濠州战场,两军对峙多日。
晋军攻城十余次,皆未攻入城中。
最好的一次记录,是有百余名晋军将士冲上濠州城头,与守城将士拼杀一阵然后匆匆撤出城外。
“呵?”
“什么大晋王朝,看来也只是外强中干而已。”
“孤以寡敌众,濠州主城依旧稳如泰山,京城某些人想找孤的错漏,恐怕要空欢喜一场了。”

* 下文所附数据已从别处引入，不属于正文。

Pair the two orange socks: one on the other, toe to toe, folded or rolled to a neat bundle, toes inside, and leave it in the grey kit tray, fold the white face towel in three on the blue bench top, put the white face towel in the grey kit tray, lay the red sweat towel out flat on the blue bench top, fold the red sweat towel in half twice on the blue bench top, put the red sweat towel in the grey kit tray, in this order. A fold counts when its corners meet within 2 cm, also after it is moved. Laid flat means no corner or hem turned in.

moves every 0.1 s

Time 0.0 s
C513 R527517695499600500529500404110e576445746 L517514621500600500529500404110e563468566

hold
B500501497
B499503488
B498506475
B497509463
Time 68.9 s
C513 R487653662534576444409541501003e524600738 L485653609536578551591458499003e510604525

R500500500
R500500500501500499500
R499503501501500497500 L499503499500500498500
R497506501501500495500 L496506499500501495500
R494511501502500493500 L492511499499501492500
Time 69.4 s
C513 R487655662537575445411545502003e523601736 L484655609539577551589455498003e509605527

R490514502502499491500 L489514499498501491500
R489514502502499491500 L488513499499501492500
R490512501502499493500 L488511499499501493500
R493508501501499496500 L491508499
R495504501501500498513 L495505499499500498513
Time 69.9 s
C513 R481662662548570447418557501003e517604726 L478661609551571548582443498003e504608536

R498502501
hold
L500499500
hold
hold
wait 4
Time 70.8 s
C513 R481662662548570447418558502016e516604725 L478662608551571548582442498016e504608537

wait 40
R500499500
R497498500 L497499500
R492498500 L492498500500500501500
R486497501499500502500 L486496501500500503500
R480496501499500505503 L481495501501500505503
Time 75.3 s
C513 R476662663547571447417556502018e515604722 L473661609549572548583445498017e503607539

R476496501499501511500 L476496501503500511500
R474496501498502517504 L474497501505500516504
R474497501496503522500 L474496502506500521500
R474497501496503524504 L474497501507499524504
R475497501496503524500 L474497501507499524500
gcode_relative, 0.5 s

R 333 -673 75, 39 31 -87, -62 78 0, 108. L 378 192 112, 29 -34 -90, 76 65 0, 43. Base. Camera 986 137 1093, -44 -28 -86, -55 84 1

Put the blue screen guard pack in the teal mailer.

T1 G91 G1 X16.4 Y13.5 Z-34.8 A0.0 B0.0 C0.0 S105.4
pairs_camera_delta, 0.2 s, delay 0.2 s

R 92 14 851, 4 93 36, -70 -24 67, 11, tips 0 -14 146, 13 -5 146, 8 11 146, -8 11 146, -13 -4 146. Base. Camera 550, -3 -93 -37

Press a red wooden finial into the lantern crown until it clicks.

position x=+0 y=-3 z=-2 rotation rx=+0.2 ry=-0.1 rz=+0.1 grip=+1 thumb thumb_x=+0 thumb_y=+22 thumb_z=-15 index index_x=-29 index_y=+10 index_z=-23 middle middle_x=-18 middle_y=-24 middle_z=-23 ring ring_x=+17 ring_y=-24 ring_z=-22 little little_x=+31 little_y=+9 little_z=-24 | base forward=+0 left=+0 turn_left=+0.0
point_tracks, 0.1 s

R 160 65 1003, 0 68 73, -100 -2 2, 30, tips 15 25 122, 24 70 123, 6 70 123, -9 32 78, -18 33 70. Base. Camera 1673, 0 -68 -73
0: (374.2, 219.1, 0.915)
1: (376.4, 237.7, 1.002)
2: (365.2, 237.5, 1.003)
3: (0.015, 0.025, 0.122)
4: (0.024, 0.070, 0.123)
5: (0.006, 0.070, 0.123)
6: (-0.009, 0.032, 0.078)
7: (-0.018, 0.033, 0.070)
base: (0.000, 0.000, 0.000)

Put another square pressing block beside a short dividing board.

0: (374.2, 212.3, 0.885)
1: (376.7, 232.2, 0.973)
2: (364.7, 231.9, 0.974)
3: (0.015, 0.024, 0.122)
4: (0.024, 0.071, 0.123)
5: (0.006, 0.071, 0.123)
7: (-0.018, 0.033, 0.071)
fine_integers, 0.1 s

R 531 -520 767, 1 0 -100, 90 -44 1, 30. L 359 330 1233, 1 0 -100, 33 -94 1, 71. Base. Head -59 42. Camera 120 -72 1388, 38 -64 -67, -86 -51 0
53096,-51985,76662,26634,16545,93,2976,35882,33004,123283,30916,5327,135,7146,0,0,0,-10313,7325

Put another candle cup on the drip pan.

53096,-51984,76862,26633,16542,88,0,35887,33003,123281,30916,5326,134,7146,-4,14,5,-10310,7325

刚刚亲手斩下两名晋军兵卒,万历太子的剑刃上还染着血。
他一甩长剑,将血渍抖落,倒颇有些久经沙场的宿将风范。
高拱和张居正彼此对视,都是一副欲言又止的表情。
终究是高拱先忍不住,开口道:“太子殿下不可轻敌,晋军攻城势头虽然不猛,但臣细细观察,却感觉是对方故意为之……”
“你说什么?!”
万历太子目光瞬间转冷,语气也透着厌恶。
这个磐石一样顽固的老头,自从来到濠州城,一而再再而三与自己唱反调。
万历想出城迎敌,高拱阻拦。
万历布置守城方略,高拱批评纠正。
刚刚,他分明又一次成功将敌人打退,高拱却说晋军是故意退兵的?
“高阁老!”
“莫非在你眼里,本太子是个不知兵事的庸人?”
万历几乎是咬牙切齿说着这番话。
稍稍能察言观色的,比如陈以勤和殷士儋,已经默默低头后退几步。
他们两位不仅不会和万历唱反调,这会儿甚至与太子爷目光对视都不敢。
张居正就更别提了。
他倒是大大方方直视万历太子,但眼神中满是关切和紧张,仿佛一位老头在关心自己的儿孙。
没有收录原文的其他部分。